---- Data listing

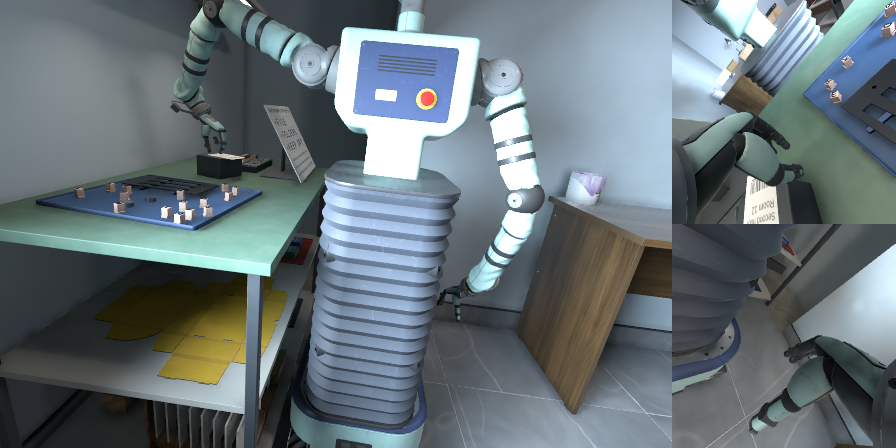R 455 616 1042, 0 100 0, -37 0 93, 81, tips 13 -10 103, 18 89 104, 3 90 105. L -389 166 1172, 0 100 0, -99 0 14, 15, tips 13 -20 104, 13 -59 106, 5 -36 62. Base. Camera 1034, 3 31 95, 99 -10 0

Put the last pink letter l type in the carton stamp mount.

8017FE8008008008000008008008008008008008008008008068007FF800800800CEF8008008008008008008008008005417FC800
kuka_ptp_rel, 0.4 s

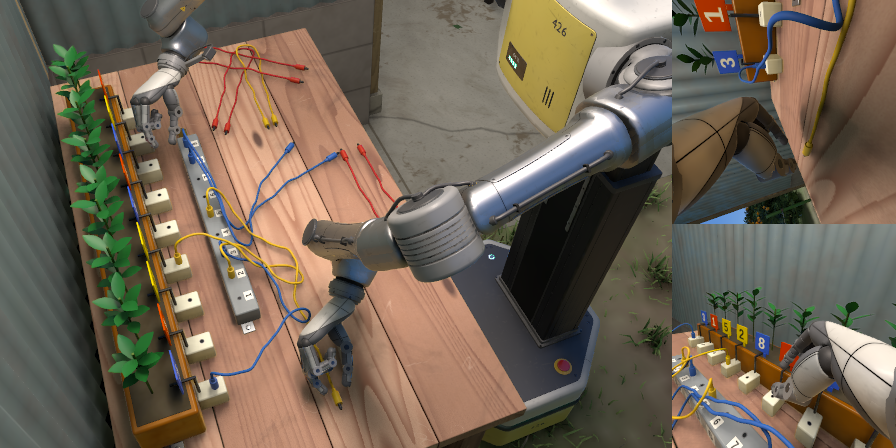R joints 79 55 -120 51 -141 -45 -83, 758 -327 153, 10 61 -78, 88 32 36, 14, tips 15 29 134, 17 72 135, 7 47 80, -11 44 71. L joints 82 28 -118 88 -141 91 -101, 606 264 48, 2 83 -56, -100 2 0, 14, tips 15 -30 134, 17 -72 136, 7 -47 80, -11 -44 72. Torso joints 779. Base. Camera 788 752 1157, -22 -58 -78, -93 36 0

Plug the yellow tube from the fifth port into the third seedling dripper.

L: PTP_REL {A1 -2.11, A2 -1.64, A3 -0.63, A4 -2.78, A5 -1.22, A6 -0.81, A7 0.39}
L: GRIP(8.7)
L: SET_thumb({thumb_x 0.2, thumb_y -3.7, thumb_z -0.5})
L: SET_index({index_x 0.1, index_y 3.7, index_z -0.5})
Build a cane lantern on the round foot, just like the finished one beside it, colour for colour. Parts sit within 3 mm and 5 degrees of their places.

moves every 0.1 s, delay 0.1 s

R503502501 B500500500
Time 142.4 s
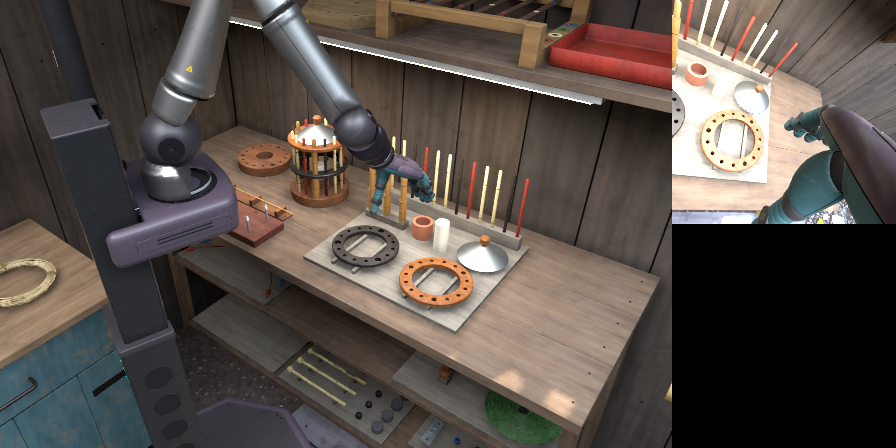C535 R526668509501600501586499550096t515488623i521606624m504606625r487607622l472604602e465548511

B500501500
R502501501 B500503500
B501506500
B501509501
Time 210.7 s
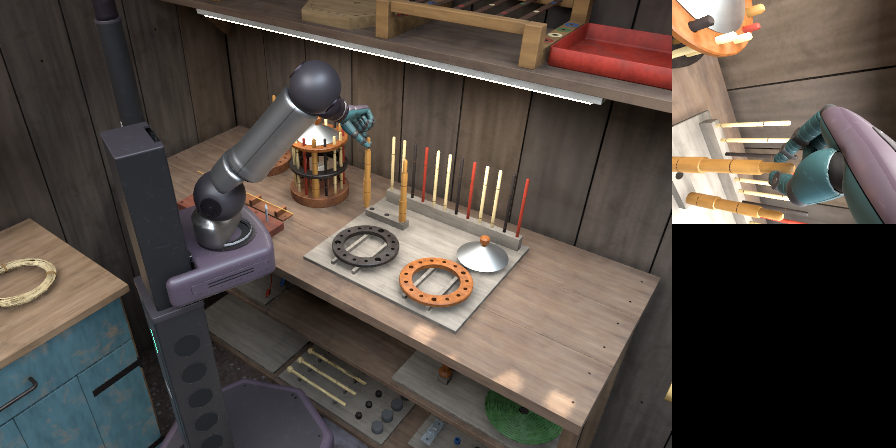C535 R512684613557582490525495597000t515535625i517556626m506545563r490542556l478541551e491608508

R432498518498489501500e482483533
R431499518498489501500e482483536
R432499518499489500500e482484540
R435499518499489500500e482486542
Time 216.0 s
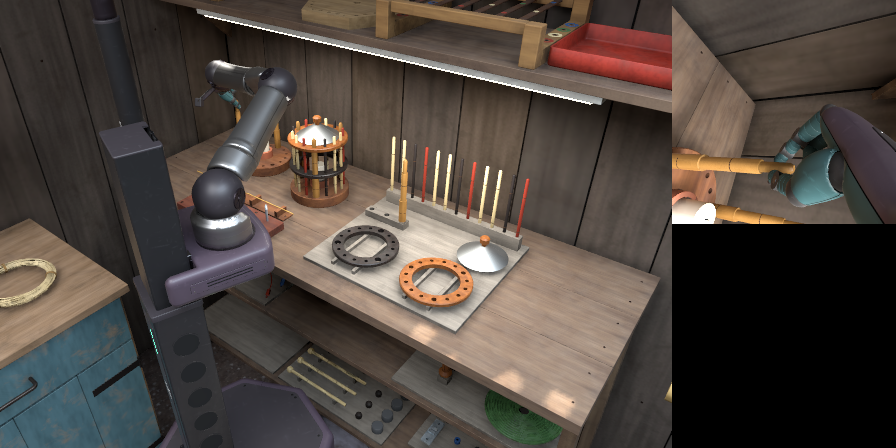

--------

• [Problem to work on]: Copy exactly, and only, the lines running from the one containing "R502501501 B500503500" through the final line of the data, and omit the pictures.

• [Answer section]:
R502501501 B500503500
B501506500
B501509501
Time 210.7 s
C535 R512684613557582490525495597000t515535625i517556626m506545563r490542556l478541551e491608508

R432498518498489501500e482483533
R431499518498489501500e482483536
R432499518499489500500e482484540
R435499518499489500500e482486542
Time 216.0 s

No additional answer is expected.